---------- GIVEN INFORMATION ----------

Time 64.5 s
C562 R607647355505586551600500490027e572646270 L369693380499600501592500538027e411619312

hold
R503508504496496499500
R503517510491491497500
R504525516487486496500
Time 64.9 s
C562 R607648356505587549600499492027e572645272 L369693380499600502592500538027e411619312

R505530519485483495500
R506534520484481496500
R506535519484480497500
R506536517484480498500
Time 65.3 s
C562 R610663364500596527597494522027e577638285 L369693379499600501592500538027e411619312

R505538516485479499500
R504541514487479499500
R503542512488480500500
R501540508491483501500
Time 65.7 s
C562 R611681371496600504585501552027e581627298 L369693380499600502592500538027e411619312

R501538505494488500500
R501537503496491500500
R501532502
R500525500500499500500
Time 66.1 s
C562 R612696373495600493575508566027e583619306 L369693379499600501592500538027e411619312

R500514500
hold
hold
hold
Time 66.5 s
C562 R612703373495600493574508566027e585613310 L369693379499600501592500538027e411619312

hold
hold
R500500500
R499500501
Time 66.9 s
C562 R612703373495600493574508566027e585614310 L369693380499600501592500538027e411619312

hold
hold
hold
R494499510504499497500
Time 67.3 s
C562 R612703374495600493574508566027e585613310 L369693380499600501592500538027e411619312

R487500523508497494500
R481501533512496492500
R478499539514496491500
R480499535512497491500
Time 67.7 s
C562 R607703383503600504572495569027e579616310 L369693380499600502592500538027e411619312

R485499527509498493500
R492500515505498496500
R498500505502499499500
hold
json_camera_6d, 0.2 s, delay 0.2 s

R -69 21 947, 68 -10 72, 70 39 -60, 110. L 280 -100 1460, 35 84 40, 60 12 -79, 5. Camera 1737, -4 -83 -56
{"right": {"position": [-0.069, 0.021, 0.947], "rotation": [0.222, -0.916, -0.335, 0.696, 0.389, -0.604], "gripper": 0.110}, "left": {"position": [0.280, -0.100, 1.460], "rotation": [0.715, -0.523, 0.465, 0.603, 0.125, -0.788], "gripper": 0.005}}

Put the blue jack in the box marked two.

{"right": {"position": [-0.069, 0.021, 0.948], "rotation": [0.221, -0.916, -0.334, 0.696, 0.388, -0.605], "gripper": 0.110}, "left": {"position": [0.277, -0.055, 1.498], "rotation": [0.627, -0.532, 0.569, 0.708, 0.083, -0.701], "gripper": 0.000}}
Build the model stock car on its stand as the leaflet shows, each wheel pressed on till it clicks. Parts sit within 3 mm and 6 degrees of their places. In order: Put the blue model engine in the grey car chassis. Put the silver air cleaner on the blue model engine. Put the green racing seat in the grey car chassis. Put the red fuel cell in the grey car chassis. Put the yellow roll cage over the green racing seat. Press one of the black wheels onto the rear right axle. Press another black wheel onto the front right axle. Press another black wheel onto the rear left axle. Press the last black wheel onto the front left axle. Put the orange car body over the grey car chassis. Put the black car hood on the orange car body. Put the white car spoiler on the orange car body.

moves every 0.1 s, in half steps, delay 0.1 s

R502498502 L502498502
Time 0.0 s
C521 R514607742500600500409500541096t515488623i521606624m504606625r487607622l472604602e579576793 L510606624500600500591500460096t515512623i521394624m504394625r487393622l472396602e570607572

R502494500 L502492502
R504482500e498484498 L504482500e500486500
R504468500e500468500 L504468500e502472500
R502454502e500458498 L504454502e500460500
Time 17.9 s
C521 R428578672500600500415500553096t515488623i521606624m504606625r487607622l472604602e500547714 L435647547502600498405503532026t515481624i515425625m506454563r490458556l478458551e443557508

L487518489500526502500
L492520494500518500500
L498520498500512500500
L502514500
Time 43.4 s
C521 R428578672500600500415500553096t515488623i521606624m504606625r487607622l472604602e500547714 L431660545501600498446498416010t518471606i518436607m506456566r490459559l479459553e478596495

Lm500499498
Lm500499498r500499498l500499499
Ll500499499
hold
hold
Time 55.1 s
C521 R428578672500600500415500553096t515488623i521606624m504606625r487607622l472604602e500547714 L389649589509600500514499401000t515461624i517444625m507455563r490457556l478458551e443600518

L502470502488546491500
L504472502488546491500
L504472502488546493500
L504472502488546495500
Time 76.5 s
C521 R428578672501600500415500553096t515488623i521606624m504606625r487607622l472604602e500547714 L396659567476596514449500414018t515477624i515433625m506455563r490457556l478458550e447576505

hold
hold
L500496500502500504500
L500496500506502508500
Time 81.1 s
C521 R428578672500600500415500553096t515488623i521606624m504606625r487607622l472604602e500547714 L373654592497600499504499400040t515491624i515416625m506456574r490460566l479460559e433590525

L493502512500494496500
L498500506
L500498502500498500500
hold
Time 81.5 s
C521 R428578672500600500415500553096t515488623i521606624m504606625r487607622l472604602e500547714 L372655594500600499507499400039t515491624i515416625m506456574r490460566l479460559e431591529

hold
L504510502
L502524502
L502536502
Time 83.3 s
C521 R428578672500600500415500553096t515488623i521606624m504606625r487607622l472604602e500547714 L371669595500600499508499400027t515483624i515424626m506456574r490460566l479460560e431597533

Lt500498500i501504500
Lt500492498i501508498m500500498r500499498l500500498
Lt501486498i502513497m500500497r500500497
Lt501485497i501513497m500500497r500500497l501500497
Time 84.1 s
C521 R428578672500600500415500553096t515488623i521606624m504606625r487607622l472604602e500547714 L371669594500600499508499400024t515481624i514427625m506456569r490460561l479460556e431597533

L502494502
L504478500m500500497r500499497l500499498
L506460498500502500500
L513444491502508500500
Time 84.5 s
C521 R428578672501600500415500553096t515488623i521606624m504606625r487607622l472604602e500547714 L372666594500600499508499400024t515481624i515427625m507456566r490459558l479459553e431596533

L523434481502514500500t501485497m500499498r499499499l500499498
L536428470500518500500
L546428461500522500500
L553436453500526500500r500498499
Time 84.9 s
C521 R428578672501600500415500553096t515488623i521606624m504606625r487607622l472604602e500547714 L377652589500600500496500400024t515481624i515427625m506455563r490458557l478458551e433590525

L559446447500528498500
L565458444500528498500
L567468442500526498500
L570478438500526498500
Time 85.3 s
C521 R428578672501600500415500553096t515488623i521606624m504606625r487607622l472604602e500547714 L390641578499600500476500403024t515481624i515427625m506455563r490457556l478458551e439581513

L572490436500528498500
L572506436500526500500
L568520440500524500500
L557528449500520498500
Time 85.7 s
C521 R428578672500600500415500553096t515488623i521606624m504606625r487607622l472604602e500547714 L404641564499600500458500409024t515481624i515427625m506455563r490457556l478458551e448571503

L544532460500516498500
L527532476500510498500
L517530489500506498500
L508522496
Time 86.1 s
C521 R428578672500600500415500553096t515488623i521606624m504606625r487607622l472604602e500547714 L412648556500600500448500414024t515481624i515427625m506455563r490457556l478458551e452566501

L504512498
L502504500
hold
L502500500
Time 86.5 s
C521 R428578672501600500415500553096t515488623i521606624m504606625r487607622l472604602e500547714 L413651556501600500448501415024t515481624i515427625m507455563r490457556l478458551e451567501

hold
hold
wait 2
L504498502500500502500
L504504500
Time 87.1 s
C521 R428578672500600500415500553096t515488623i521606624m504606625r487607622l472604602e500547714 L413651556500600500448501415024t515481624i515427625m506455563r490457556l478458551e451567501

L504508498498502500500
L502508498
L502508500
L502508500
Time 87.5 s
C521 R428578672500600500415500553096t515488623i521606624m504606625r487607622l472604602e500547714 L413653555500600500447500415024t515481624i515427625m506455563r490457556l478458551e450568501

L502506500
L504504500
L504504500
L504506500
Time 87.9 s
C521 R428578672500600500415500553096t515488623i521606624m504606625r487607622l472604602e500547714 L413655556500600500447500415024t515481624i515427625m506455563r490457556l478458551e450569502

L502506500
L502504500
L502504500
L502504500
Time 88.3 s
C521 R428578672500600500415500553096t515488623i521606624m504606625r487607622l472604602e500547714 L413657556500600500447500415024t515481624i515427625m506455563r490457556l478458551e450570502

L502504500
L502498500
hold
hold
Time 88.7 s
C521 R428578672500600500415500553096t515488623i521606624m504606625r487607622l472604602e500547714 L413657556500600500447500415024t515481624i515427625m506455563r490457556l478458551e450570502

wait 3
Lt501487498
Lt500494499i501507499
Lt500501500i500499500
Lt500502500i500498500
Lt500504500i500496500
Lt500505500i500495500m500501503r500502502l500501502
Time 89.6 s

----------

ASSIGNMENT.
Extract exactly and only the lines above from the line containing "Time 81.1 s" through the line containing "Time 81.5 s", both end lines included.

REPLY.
Time 81.1 s
C521 R428578672500600500415500553096t515488623i521606624m504606625r487607622l472604602e500547714 L373654592497600499504499400040t515491624i515416625m506456574r490460566l479460559e433590525

L493502512500494496500
L498500506
L500498502500498500500
hold
Time 81.5 s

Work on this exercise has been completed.